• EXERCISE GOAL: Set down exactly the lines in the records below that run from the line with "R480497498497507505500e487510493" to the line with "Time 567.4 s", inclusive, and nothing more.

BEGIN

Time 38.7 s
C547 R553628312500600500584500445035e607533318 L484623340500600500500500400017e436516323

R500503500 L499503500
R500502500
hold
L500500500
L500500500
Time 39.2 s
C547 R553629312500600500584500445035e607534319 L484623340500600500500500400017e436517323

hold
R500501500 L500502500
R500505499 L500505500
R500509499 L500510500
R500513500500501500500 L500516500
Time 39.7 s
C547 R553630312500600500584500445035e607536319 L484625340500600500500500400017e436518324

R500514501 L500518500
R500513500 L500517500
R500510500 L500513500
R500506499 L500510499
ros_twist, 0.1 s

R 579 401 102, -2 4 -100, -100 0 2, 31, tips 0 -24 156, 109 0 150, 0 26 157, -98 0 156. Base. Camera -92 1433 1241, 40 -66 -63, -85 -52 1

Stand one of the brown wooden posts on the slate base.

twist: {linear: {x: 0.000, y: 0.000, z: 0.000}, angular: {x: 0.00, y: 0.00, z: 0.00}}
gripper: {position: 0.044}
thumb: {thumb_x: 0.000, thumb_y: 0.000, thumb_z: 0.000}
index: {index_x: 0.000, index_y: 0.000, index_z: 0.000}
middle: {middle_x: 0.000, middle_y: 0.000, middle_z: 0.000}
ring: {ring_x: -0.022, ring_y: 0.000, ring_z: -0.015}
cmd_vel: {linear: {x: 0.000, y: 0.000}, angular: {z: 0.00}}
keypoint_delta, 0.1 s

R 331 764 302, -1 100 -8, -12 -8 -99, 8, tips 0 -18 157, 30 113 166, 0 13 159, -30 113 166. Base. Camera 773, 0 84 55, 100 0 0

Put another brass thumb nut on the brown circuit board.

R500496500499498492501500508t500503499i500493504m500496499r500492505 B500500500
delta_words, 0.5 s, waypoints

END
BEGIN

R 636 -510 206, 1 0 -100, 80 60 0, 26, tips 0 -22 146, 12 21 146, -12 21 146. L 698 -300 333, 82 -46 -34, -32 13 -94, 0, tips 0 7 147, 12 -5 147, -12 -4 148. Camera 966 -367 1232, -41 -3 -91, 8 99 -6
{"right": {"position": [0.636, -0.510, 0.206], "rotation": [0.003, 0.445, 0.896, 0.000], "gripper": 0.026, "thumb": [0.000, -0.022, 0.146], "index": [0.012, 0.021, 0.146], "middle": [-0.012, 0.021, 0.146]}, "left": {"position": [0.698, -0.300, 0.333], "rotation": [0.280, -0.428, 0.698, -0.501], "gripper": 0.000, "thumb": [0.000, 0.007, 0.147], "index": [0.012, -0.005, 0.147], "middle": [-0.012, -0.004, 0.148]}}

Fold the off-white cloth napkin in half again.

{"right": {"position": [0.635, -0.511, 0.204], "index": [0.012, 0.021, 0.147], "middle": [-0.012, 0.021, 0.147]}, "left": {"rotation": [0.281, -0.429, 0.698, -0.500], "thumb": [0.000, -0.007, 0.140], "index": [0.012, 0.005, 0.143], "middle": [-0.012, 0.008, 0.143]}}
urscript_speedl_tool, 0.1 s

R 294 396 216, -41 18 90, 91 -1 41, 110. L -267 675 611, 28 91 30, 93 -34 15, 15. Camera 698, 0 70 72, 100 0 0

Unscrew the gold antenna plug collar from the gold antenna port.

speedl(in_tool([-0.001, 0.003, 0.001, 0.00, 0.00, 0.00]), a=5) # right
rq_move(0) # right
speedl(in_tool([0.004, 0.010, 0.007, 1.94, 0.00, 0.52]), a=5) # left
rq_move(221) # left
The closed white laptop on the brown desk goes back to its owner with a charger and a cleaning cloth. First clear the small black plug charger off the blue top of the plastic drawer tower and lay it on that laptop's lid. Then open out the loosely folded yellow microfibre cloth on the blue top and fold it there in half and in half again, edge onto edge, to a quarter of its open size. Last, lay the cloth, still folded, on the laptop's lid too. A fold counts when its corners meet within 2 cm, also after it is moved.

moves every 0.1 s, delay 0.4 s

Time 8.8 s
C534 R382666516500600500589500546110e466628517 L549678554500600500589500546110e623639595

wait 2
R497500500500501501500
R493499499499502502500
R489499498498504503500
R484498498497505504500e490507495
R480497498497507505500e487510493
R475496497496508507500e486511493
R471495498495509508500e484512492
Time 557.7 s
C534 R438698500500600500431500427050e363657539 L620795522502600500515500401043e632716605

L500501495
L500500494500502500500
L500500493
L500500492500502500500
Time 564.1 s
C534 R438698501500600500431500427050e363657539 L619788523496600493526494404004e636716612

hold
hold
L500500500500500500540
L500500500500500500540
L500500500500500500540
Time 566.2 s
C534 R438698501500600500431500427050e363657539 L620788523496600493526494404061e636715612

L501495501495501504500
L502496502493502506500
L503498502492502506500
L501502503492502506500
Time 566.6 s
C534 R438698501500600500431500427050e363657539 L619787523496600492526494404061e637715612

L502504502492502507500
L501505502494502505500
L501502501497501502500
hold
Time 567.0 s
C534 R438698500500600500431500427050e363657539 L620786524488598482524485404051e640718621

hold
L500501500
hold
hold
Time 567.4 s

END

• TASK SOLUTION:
R480497498497507505500e487510493
R475496497496508507500e486511493
R471495498495509508500e484512492
Time 557.7 s
C534 R438698500500600500431500427050e363657539 L620795522502600500515500401043e632716605

L500501495
L500500494500502500500
L500500493
L500500492500502500500
Time 564.1 s
C534 R438698501500600500431500427050e363657539 L619788523496600493526494404004e636716612

hold
hold
L500500500500500500540
L500500500500500500540
L500500500500500500540
Time 566.2 s
C534 R438698501500600500431500427050e363657539 L620788523496600493526494404061e636715612

L501495501495501504500
L502496502493502506500
L503498502492502506500
L501502503492502506500
Time 566.6 s
C534 R438698501500600500431500427050e363657539 L619787523496600492526494404061e637715612

L502504502492502507500
L501505502494502505500
L501502501497501502500
hold
Time 567.0 s
C534 R438698500500600500431500427050e363657539 L620786524488598482524485404051e640718621

hold
L500501500
hold
hold
Time 567.4 s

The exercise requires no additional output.